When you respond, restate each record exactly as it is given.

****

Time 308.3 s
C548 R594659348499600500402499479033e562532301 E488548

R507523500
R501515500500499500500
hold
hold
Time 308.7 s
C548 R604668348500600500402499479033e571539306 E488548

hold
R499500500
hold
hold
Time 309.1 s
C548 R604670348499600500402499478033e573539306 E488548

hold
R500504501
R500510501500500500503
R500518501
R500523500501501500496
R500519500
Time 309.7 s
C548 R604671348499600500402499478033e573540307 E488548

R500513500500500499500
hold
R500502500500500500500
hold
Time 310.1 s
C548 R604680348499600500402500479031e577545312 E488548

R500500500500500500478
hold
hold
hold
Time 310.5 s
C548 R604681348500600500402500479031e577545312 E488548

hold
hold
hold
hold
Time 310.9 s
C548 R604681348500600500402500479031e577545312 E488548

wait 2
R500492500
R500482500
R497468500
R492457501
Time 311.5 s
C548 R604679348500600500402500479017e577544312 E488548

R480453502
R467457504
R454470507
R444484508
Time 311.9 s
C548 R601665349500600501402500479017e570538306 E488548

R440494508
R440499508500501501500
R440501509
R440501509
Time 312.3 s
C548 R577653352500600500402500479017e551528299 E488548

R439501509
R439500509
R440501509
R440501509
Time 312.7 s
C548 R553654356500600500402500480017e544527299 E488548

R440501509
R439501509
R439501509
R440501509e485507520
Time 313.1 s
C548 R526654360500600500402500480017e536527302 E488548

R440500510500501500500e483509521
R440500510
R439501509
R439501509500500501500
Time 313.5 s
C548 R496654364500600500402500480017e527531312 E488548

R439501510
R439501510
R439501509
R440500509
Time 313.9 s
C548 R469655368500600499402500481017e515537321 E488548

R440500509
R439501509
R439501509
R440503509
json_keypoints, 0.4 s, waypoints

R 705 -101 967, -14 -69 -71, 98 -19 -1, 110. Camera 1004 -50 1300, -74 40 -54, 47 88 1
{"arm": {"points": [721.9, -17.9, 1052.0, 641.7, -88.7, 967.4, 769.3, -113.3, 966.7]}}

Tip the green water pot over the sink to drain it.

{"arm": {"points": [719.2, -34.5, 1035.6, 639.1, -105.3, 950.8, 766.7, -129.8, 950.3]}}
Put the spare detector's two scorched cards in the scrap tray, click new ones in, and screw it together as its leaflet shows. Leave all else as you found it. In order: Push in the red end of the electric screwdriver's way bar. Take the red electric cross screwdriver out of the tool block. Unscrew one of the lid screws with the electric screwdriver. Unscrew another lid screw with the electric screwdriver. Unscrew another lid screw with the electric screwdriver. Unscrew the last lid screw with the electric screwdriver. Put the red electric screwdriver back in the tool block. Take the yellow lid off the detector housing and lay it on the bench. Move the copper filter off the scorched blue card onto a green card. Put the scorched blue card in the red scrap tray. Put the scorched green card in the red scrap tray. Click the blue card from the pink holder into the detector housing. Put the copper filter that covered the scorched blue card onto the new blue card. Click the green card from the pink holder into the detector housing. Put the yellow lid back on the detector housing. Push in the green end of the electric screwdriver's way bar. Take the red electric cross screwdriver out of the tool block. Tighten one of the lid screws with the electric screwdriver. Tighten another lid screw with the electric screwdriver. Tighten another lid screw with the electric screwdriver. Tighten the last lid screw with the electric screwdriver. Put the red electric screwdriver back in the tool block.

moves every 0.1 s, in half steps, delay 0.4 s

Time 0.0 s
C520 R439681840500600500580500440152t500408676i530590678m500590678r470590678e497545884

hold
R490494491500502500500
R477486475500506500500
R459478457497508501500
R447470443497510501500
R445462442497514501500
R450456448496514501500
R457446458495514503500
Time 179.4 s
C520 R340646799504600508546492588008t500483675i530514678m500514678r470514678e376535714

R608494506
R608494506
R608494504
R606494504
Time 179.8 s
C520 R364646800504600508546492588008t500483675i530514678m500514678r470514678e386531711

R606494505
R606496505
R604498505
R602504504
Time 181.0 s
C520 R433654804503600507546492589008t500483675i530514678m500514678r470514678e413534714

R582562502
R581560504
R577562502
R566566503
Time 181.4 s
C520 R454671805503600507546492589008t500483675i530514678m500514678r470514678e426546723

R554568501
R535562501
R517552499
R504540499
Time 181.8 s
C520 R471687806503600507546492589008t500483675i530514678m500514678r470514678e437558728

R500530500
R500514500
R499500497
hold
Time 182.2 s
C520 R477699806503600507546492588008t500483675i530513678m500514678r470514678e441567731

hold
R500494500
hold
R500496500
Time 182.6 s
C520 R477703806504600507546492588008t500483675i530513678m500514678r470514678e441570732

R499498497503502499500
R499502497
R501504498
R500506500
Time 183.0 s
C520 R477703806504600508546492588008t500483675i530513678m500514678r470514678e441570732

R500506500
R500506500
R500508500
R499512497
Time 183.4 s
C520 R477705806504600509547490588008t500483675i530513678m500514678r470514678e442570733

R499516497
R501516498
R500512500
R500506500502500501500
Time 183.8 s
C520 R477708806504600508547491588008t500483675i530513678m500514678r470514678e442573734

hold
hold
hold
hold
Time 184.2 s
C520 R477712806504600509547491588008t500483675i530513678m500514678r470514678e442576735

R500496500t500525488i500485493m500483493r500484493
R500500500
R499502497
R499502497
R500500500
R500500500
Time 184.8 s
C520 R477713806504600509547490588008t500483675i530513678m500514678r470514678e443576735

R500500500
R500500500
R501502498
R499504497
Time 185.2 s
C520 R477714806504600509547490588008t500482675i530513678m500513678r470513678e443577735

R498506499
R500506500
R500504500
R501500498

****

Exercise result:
Time 308.3 s
C548 R594659348499600500402499479033e562532301 E488548

R507523500
R501515500500499500500
hold
hold
Time 308.7 s
C548 R604668348500600500402499479033e571539306 E488548

hold
R499500500
hold
hold
Time 309.1 s
C548 R604670348499600500402499478033e573539306 E488548

hold
R500504501
R500510501500500500503
R500518501
R500523500501501500496
R500519500
Time 309.7 s
C548 R604671348499600500402499478033e573540307 E488548

R500513500500500499500
hold
R500502500500500500500
hold
Time 310.1 s
C548 R604680348499600500402500479031e577545312 E488548

R500500500500500500478
hold
hold
hold
Time 310.5 s
C548 R604681348500600500402500479031e577545312 E488548

hold
hold
hold
hold
Time 310.9 s
C548 R604681348500600500402500479031e577545312 E488548

wait 2
R500492500
R500482500
R497468500
R492457501
Time 311.5 s
C548 R604679348500600500402500479017e577544312 E488548

R480453502
R467457504
R454470507
R444484508
Time 311.9 s
C548 R601665349500600501402500479017e570538306 E488548

R440494508
R440499508500501501500
R440501509
R440501509
Time 312.3 s
C548 R577653352500600500402500479017e551528299 E488548

R439501509
R439500509
R440501509
R440501509
Time 312.7 s
C548 R553654356500600500402500480017e544527299 E488548

R440501509
R439501509
R439501509
R440501509e485507520
Time 313.1 s
C548 R526654360500600500402500480017e536527302 E488548

R440500510500501500500e483509521
R440500510
R439501509
R439501509500500501500
Time 313.5 s
C548 R496654364500600500402500480017e527531312 E488548

R439501510
R439501510
R439501509
R440500509
Time 313.9 s
C548 R469655368500600499402500481017e515537321 E488548

R440500509
R439501509
R439501509
R440503509
json_keypoints, 0.4 s, waypoints

R 705 -101 967, -14 -69 -71, 98 -19 -1, 110. Camera 1004 -50 1300, -74 40 -54, 47 88 1
{"arm": {"points": [721.9, -17.9, 1052.0, 641.7, -88.7, 967.4, 769.3, -113.3, 966.7]}}

Tip the green water pot over the sink to drain it.

{"arm": {"points": [719.2, -34.5, 1035.6, 639.1, -105.3, 950.8, 766.7, -129.8, 950.3]}}
Put the spare detector's two scorched cards in the scrap tray, click new ones in, and screw it together as its leaflet shows. Leave all else as you found it. In order: Push in the red end of the electric screwdriver's way bar. Take the red electric cross screwdriver out of the tool block. Unscrew one of the lid screws with the electric screwdriver. Unscrew another lid screw with the electric screwdriver. Unscrew another lid screw with the electric screwdriver. Unscrew the last lid screw with the electric screwdriver. Put the red electric screwdriver back in the tool block. Take the yellow lid off the detector housing and lay it on the bench. Move the copper filter off the scorched blue card onto a green card. Put the scorched blue card in the red scrap tray. Put the scorched green card in the red scrap tray. Click the blue card from the pink holder into the detector housing. Put the copper filter that covered the scorched blue card onto the new blue card. Click the green card from the pink holder into the detector housing. Put the yellow lid back on the detector housing. Push in the green end of the electric screwdriver's way bar. Take the red electric cross screwdriver out of the tool block. Tighten one of the lid screws with the electric screwdriver. Tighten another lid screw with the electric screwdriver. Tighten another lid screw with the electric screwdriver. Tighten the last lid screw with the electric screwdriver. Put the red electric screwdriver back in the tool block.

moves every 0.1 s, in half steps, delay 0.4 s

Time 0.0 s
C520 R439681840500600500580500440152t500408676i530590678m500590678r470590678e497545884

hold
R490494491500502500500
R477486475500506500500
R459478457497508501500
R447470443497510501500
R445462442497514501500
R450456448496514501500
R457446458495514503500
Time 179.4 s
C520 R340646799504600508546492588008t500483675i530514678m500514678r470514678e376535714

R608494506
R608494506
R608494504
R606494504
Time 179.8 s
C520 R364646800504600508546492588008t500483675i530514678m500514678r470514678e386531711

R606494505
R606496505
R604498505
R602504504
Time 181.0 s
C520 R433654804503600507546492589008t500483675i530514678m500514678r470514678e413534714

R582562502
R581560504
R577562502
R566566503
Time 181.4 s
C520 R454671805503600507546492589008t500483675i530514678m500514678r470514678e426546723

R554568501
R535562501
R517552499
R504540499
Time 181.8 s
C520 R471687806503600507546492589008t500483675i530514678m500514678r470514678e437558728

R500530500
R500514500
R499500497
hold
Time 182.2 s
C520 R477699806503600507546492588008t500483675i530513678m500514678r470514678e441567731

hold
R500494500
hold
R500496500
Time 182.6 s
C520 R477703806504600507546492588008t500483675i530513678m500514678r470514678e441570732

R499498497503502499500
R499502497
R501504498
R500506500
Time 183.0 s
C520 R477703806504600508546492588008t500483675i530513678m500514678r470514678e441570732

R500506500
R500506500
R500508500
R499512497
Time 183.4 s
C520 R477705806504600509547490588008t500483675i530513678m500514678r470514678e442570733

R499516497
R501516498
R500512500
R500506500502500501500
Time 183.8 s
C520 R477708806504600508547491588008t500483675i530513678m500514678r470514678e442573734

hold
hold
hold
hold
Time 184.2 s
C520 R477712806504600509547491588008t500483675i530513678m500514678r470514678e442576735

R500496500t500525488i500485493m500483493r500484493
R500500500
R499502497
R499502497
R500500500
R500500500
Time 184.8 s
C520 R477713806504600509547490588008t500483675i530513678m500514678r470514678e443576735

R500500500
R500500500
R501502498
R499504497
Time 185.2 s
C520 R477714806504600509547490588008t500482675i530513678m500513678r470513678e443577735

R498506499
R500506500
R500504500
R501500498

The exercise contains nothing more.